Tony, speaking about his daughter's use of the net and social software, gets into the substance. And the guy next to me is using a fold-out keyboard and a phone encased in material that I assume can bounce and skip to tap out his real-time commentary.
Is there such a thing as listening to the speaker, seeing the speaker not on the screen but live onstage, and catching getting to know your peers without first glancing at their name tags.
HIrschberg take the stage. And after preliminaries, and before a comedic reference to good ol' Dick, Richard Nixon, that is, previews a trailer (and how does one preview a trailer?).... Coming soon: The day of the long tail. Hilarious. He continues with his presentation. He shows a fresh chart from Technorati that captures a doubling of the blogosphere every 5 months. 50,000 blog posts per hour. 28#% are in English. Half the posts tagged are in Asian languages (who's got these numbers? too much to blog).
Yes! He shows us a clip of the shoeshine man! This guy is on top of it.
Now to the substance they paid him to keynote. Technorati on the day of the London bombings (which happened, as it happens, on my birthday: 7/7).
Weird.
...
It's possible that I'm not getting all of this.
...
Sifry, are you out there? Peter just covered the German "Du bist Deutschland" campaign and you won't believe what he just featured.... Liz, you ought to be here.
Bloggers in the bathroom indeed.
...
But he's right. Messaging loses its control when the blogosphere is invited in. "I'm hearing voices in my brand." That might be how they hear it. User-generated content though, is not just consumption of the production chain; but participation in an ongoing value chain: what Hirschberg calls "the gian brain."
So whether you type that as the Life of Brian or the LIfe of Brain, a movement either follows its leader or leads its followers.
Tag You're It, and the technorati lead the charge in defining what's goingOn.
(Jason Lewis: Peter just demo'd a dynamic text representation of technorati tags that should have and could have been done with your text organ!)
Uh-oh, Peter is taking on the president now. That might rival Colbert's performance at the annual press dinner this past weekend.
Peter and Val are bringing the house done now. They took the elevator pitches of the OnHollywood sponsors and had a couch-load of girls ages ranging in the neighborhood of 11 to read the pitches from cards to each other, and vote... Seems the girls sent these startups back to the drawing board. Series A-, or i that series C?

Monday, May 01, 2006

What's GoingOn? We're GoingOn! You're GoingOn!

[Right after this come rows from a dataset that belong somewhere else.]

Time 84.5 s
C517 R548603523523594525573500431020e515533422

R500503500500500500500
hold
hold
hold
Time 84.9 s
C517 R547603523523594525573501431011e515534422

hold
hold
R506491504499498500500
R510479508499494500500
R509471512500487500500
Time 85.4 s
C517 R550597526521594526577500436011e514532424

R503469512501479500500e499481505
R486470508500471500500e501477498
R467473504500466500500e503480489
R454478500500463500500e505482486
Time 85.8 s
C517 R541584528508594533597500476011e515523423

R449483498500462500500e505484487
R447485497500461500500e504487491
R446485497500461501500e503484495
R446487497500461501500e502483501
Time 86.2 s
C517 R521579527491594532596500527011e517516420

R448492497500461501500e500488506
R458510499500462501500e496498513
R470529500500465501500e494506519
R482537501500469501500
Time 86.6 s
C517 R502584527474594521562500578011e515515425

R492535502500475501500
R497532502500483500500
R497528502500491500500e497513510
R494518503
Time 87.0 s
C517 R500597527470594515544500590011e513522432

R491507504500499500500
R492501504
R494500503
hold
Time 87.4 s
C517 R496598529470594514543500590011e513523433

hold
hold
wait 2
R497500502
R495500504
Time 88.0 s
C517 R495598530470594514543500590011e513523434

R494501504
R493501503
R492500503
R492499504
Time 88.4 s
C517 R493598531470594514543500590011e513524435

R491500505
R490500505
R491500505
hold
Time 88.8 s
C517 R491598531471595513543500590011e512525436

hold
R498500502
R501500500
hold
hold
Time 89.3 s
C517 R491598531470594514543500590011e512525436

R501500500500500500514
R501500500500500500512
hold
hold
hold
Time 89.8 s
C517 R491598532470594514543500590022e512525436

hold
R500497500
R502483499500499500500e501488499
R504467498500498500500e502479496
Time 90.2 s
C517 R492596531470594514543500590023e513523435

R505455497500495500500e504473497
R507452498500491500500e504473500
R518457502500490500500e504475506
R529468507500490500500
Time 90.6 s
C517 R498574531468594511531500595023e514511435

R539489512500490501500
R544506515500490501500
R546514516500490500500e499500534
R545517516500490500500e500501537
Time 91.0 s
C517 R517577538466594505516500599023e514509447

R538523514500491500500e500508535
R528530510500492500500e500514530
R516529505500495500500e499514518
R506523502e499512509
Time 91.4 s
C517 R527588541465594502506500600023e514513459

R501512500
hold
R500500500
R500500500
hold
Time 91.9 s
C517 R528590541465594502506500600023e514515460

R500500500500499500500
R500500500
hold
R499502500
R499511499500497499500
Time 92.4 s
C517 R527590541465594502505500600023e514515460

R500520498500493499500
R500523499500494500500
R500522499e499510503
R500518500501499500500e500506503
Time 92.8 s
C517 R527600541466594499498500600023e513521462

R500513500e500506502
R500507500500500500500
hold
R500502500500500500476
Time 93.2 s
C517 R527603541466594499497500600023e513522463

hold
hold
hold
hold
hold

OnHollywood starts tomorrow. I'll be blogging the conference and supporting a soft introduction of GoingOn.com, for which we did UI and interaction design work. It's a community of bloggers and blogs that allows users, be they commercial or just individuals, to route posts beyond their own blogs to their networks. The good people at Tekriti have helped bake a bunch of web services and third-party tools into the platform, and we'll grow it further over time. Social software meets blogging meets networking meets publishing... After that, on to Joshua tree for some art, and a bit relaxation.